Our Updated Outlook / Financial Model
As noted, when we initiated coverage of Verisante in February our financial model incorporated the assumption that Aura would be priced at CDN $30k (which was the figure used in Verisante's investor presentation at the time). Based on the feedback that management has received relative to pricing, we feel CDN $30k may be conservative and have updated our model with the assumption that Aura sells for CDN $45k instead - which is still more conservative than the CDN $60k that was mentioned would not be an unrealistic price point for Aura. Depending on where demand / price shakes out when Aura launches, we will update our model again.
Our forecasted launch timelines remain unchanged as does our estimated unit sales (of both Aura and the endcaps) and gross margins. We look for Verisante to gain Health Canada regulatory approval and CE Marking by the current year-end and model Verisante to begin generating revenue through sales of Aura in Canada, Europe and Australia beginning in 2012 - which is also unchanged from our initial expectations. We are very encouraged by the progress Verisante has made to-date relative to commercialization of Aura and continue to be highly positive on the company.

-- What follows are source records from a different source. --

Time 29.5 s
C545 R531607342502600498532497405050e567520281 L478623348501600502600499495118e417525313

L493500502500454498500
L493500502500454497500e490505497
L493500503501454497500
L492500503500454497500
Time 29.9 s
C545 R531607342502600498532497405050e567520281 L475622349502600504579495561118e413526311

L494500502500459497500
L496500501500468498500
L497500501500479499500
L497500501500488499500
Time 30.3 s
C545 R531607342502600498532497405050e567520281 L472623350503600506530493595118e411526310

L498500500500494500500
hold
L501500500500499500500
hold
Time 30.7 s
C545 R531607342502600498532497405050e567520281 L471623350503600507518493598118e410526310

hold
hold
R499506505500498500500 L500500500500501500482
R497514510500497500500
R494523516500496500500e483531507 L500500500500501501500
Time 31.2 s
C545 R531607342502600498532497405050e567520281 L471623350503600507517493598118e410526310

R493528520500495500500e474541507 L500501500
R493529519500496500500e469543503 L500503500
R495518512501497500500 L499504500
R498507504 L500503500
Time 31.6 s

Increasing the assumed price point for Aura had the effect of moving our revenue estimates for 2012, 2013 and 2014 (the latest year we model) from CDN $3.8MM, $15.6MM and $36MM to CDN $5.4MM, $21.2MM and $48.3MM currently. We have also made some adjustments to projected operating expenses and share count outstanding. The net result was EPS in 2012, 2013 and 2014 moving from CDN ($0.05), $0.05 and $0.18 to CDN ($0.05) - unchanged, $0.07 and $0.20 currently.
Valuation - Raising Price Target
We continue to value Verisante using 25x our 2014 EPS estimate and discounting this back at 20% per year. With our 2014 EPS estimate moving from CDN $0.18 to $0.20 our valuation for Verisante has moved from approximately $2.25/share to $2.60/share (U.S.$ / CDN $ exchange rate remains at approximately 1/1). While the stock is up 97% since our February initiation, with the shares currently trading at $0.77, we continue to believe the stock is undervalued and are maintaining our Outperform rating on Verisante.
Disclosure: I have no positions in any stocks mentioned, and no plans to initiate any positions within the next 72 hours.